Ваня знал, что солдата зовут Ерофей, а прозвище – Колоброд.
– Принеси, будь другом.
– А вы мне курнуть потом дадите.
– И мне тоже, – быстро сказал Петька.
– Не обижают тебя тут? – спросил Ваня, глядя вслед Ерофею, который направился к барбету. У канониров всегда теплились фитили в фитильниках.
– Да я сам кого хошь обижу.
Конечно, Петька не обидел его, но разбередил душевную рану. Ваня часто думал о Маше Ремезовой, хотя старался не думать. Он убеждал себя, что всё в прошлом. Да, единый раз дал себе волю, склонился к девице, но всё напрасно. Ей не такие нужны. Он – воин. Он ушёл в поход отвергнутый, отринутый, и вот он далеко-далеко от Тобольска, в снежных степях, и где-то рыщут орды. Но он защитит ту девицу, быть может, погибнет, исполнив долг чести, а она пускай никогда не узнает об этом; в том и слава, в том и горечь.
Ерофей вернулся, оберегая в ладонях тлеющий обрывочек фитиля.
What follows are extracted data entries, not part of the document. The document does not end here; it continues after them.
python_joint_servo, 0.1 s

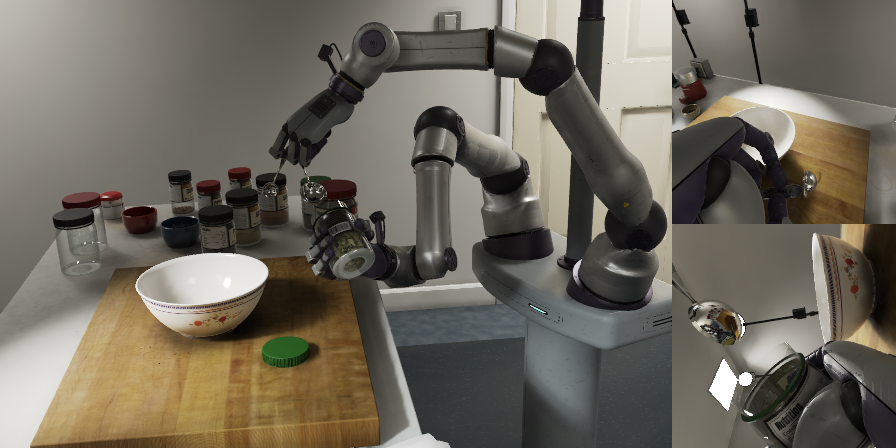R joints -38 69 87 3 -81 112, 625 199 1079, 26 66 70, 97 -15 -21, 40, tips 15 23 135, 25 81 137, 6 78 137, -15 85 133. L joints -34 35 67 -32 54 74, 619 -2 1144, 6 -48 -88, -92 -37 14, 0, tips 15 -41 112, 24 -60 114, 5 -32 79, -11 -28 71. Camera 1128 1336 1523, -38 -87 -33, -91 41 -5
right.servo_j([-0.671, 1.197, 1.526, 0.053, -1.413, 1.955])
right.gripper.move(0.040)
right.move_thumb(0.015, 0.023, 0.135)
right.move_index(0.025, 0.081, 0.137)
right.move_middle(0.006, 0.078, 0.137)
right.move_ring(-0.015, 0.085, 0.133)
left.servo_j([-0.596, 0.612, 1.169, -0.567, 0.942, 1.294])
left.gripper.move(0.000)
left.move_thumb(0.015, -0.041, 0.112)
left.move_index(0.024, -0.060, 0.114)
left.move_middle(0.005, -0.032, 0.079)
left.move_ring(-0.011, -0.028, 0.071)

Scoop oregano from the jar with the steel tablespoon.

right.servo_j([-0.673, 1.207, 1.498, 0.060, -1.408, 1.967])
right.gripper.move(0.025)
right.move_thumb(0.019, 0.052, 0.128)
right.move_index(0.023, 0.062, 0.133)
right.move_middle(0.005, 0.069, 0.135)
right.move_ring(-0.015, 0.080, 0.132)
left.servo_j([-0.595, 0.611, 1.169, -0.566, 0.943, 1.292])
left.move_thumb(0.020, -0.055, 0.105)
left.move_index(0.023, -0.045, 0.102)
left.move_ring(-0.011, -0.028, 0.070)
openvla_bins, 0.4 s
Ваня раскурил табак, выдохнул дым и протянул трубку Ерофею.
– Дядя Ерофей научил меня саблю у врага из руки выбивать, – сказал Петька. – Доставай свою саблю, Ванька, я покажу. Считай, что лопата у меня – это ружьё с багинетом.
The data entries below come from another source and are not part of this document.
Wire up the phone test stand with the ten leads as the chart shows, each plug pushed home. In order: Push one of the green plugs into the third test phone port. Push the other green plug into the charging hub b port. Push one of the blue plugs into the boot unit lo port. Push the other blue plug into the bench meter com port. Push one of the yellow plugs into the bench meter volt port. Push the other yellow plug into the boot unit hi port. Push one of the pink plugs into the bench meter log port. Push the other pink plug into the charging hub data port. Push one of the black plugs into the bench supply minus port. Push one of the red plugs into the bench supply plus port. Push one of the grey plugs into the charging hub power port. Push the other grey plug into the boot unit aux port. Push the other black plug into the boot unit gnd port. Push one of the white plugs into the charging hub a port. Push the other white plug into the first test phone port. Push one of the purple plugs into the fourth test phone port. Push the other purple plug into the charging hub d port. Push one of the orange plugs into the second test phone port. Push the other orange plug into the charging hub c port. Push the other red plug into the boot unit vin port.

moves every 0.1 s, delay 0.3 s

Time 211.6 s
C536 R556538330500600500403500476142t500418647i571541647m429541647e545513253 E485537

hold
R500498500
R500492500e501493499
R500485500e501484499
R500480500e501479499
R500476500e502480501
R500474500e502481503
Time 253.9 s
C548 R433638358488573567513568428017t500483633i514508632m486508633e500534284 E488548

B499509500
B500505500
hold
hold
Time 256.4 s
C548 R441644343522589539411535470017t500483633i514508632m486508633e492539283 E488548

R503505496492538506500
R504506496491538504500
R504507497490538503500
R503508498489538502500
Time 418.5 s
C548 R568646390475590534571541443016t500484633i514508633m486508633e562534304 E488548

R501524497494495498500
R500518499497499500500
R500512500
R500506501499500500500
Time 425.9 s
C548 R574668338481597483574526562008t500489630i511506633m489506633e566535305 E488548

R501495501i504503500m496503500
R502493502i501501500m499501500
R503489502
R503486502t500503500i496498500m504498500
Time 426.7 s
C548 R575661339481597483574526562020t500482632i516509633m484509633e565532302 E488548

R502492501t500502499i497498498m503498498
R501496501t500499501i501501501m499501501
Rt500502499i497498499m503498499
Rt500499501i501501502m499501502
Петька схватил лопату и встал в стойку, нацелясь на Ваню.
– Локоть повыше, Петька, – посоветовал Ерофей, пуская дым.
– Не будем ребячиться, Пётр, – с достоинством ответил Ваня. – И без того твою выучку увижу, если доведётся в бой пойти.
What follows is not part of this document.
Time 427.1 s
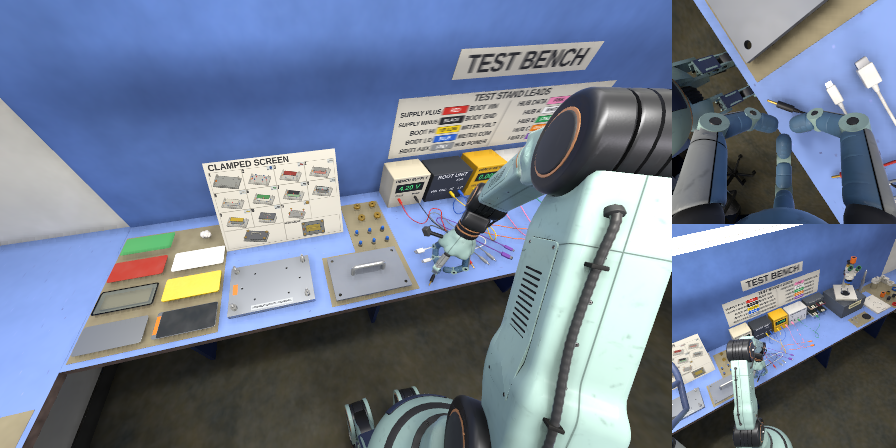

– Да какой тут бой, Ванька! – разочарованно вздохнул Петька, втыкая лопату в снег. – Я-то обрадовался, когда степняки явились. Думал, война начнётся! А они сэргэ вкопали и засели у себя в юртах, как барсуки, тарасун свой лакают из плошек. Так всю зимовку и прокукуем в транжементе! Даже не дадут пальнуть во врага!
Ваню тоже огорчало, что военных действий не ожидалось.
– Я попрошу майора Шторбена, чтобы принял тебя в ночной драгунский караул, – пообещал Ваня. – Почувствуешь хребтом, что значит боевая опаска. Она, Петя, вовсе не щекотит.
За куртиной, где-то в ретраншементе, вдруг раздался отдалённый треск барабана. В редуте все замерли, бросив работу и прислушиваясь к сигналу.
– «Го-род бе-ре-ги, И-лья-про-рок»! – прошептал Петька барабанную речёвку, которую придумал сам, а сейчас знало всё войско. – Тревога!
Из цейхгауза поспешно выбрался офицер, придерживая треуголку.
– По местам! – закричал он. – Всем построение!
– Ладно, братцы, мне пора, – заторопился Ваня.